Continuamente nuestra oración puede estar orientada a nuestras necesidades que de este mundo se desprenden: alimento, salud, protección, cuidado, provisión, etc. Sin embargo, a pesar de que en esta oración la motivación y el deseo no son en nada malvados, hay algo en ella que pudiera pasar desapercibido a nosotros: su trascendencia en lo eterno.

No hay nada malo pedir por alimento, o por salud, o protección, pero antes de que Dios cubra esa necesidad, necesitamos pedir a Dios que desarrolle en nosotros el discernimiento a través de Su Espíritu para entender el propósito eterno en cada circunstancia buena o mala.

Hay una necesidad muy fuerte en las familias actualmente, en mi familia la hay. Y también hay una necesidad muy urgente en cada persona. Y la necesidad aun mayor, aquella que urge, es aquella que está en el espíritu, aquella que de ser suplida no perecerá.

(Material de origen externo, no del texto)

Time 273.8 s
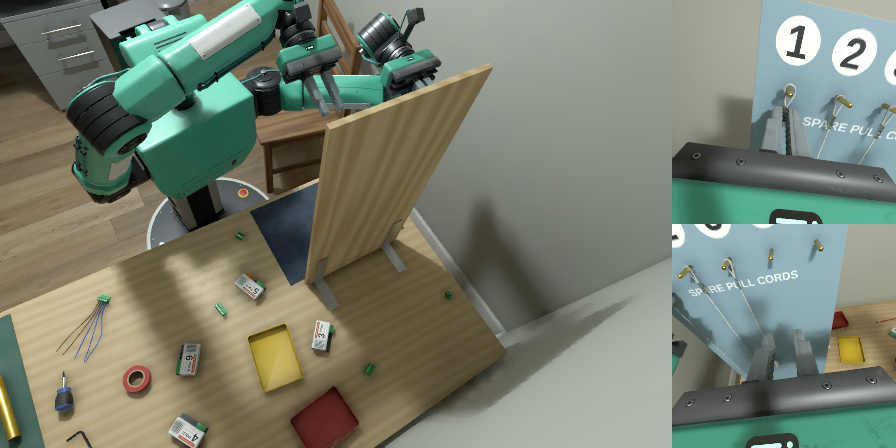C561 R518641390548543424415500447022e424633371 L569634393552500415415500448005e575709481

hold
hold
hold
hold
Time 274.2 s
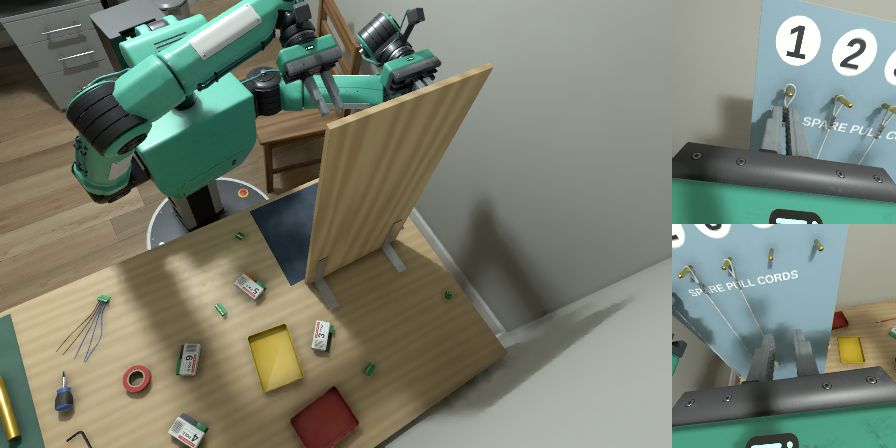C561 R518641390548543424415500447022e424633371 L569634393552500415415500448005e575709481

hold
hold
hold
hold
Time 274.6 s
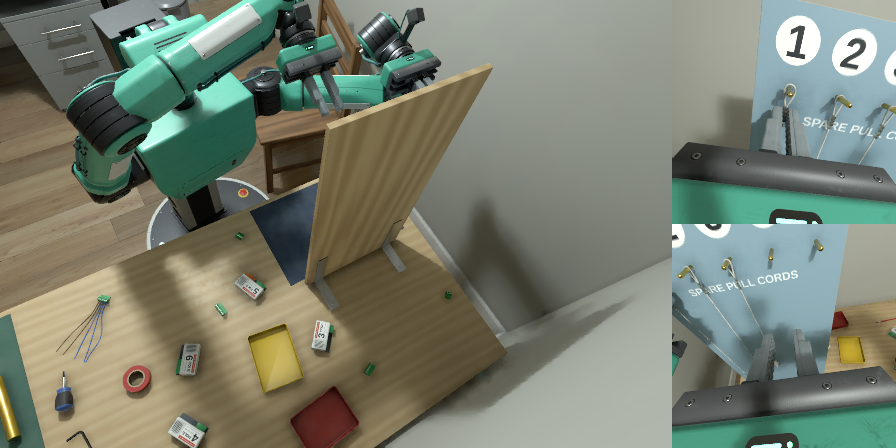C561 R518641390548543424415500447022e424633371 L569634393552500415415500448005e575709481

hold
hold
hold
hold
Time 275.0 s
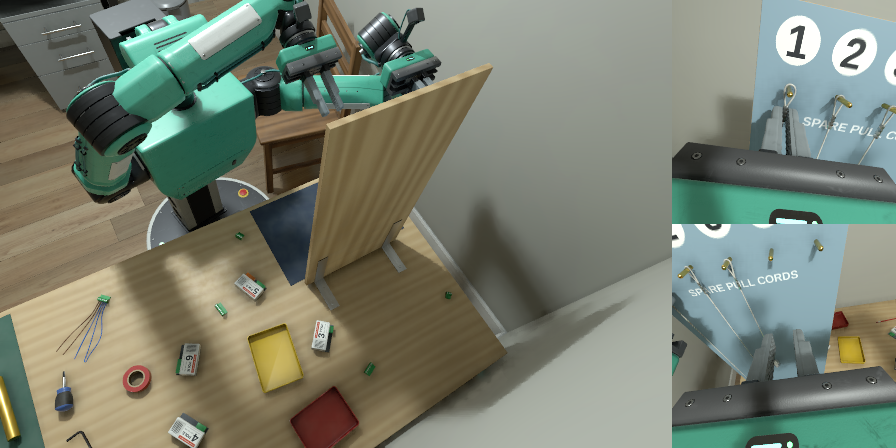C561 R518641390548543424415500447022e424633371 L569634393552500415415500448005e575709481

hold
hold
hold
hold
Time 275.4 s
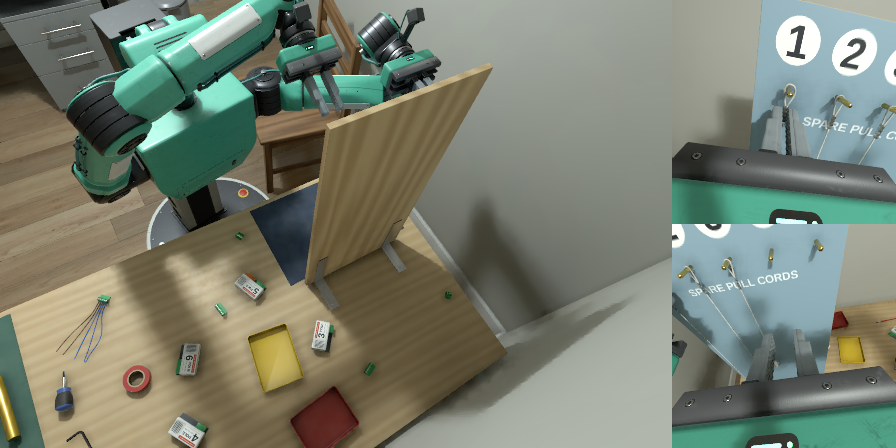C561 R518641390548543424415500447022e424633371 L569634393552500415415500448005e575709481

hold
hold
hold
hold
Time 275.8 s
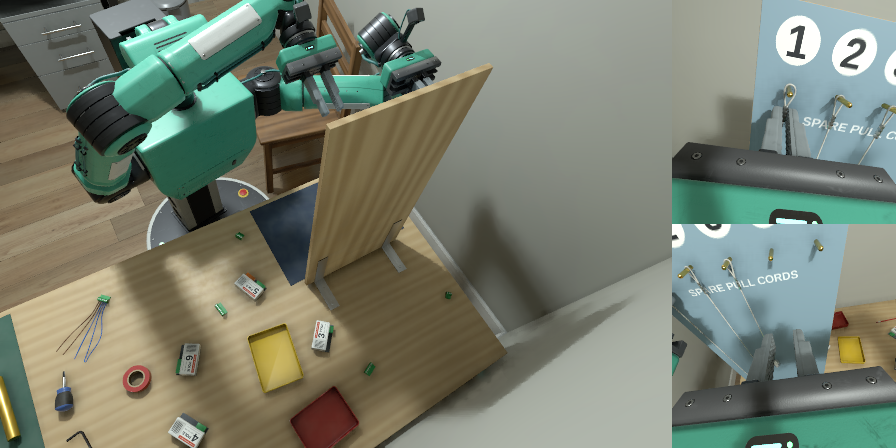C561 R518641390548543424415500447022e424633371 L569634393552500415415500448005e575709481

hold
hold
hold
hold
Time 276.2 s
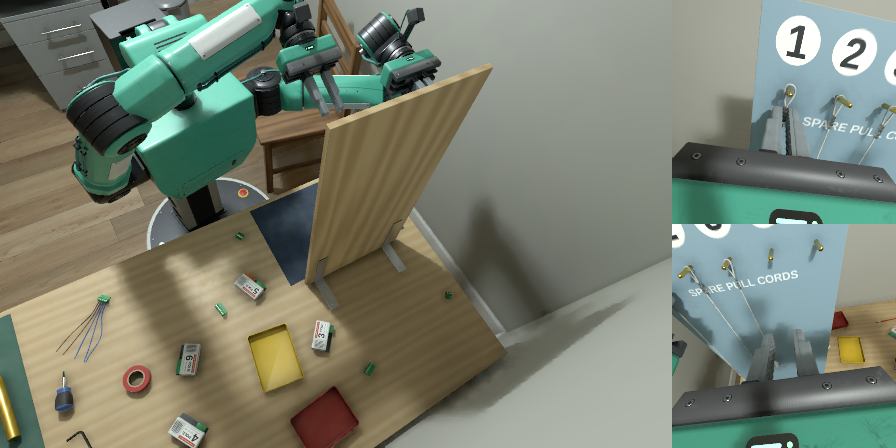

Jesús, cuando estuvo en este mundo, constantemente hizo milagros: sanó enfermos, alimentó a miles, daba vista a los ciegos, convirtió el agua en vino. Pero los milagros que verdaderamente trascendieron fueron aquellos que llegaban el espíritu de las personas: el perdón, la salvación, la libertad.

Hoy podrás escuchar miles de líderes religiosos hablar de poderes sobrenaturales para sanar, traer prosperidad, como ser exitoso en los negocios. Pero oirás a pocos hablar de aquel poder que hace una obra que perdura: la de tu alma, la de espíritu, aquella obra que una vez que hecha no perecerá.

No quisiera que pienses que pedir por alimento, o salud, o provisión, es malo. Para nada lo es. Pero es importante que Dios revele a nosotros el propósito en ello y evaluar nuestro corazón si esta petición es para nuestros deleites carnales, o para glorificarle a Él.

Sé que tienes necesidad hoy, en tu alma y en tu espíritu. Dios está muy interesante en mostrarte que no estás solo, y que Él tiene el poder para restaurar tu alma y tu espíritu.

Mi oración hoy es para que Dios nos muestre aquello que necesita ser cambiado en nosotros y podamos orar para que seamos cada vez más como Jesús.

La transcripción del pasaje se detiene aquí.